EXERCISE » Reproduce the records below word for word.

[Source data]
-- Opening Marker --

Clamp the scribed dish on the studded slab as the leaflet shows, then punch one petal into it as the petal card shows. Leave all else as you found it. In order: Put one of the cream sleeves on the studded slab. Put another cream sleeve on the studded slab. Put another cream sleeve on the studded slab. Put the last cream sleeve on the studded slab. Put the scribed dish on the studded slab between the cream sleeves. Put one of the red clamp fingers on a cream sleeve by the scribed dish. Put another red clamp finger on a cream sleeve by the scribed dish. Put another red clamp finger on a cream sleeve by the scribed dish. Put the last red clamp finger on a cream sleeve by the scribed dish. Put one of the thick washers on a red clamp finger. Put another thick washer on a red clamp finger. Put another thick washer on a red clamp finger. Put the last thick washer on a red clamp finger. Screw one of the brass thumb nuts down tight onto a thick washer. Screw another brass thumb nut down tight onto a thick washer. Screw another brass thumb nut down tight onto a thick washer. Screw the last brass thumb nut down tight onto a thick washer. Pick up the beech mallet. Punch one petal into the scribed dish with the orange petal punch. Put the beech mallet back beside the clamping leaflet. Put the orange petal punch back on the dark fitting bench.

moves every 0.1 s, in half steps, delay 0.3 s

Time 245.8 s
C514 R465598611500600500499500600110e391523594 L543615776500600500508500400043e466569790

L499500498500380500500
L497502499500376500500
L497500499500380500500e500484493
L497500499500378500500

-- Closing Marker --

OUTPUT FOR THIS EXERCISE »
Clamp the scribed dish on the studded slab as the leaflet shows, then punch one petal into it as the petal card shows. Leave all else as you found it. In order: Put one of the cream sleeves on the studded slab. Put another cream sleeve on the studded slab. Put another cream sleeve on the studded slab. Put the last cream sleeve on the studded slab. Put the scribed dish on the studded slab between the cream sleeves. Put one of the red clamp fingers on a cream sleeve by the scribed dish. Put another red clamp finger on a cream sleeve by the scribed dish. Put another red clamp finger on a cream sleeve by the scribed dish. Put the last red clamp finger on a cream sleeve by the scribed dish. Put one of the thick washers on a red clamp finger. Put another thick washer on a red clamp finger. Put another thick washer on a red clamp finger. Put the last thick washer on a red clamp finger. Screw one of the brass thumb nuts down tight onto a thick washer. Screw another brass thumb nut down tight onto a thick washer. Screw another brass thumb nut down tight onto a thick washer. Screw the last brass thumb nut down tight onto a thick washer. Pick up the beech mallet. Punch one petal into the scribed dish with the orange petal punch. Put the beech mallet back beside the clamping leaflet. Put the orange petal punch back on the dark fitting bench.

moves every 0.1 s, in half steps, delay 0.3 s

Time 245.8 s
C514 R465598611500600500499500600110e391523594 L543615776500600500508500400043e466569790

L499500498500380500500
L497502499500376500500
L497500499500380500500e500484493
L497500499500378500500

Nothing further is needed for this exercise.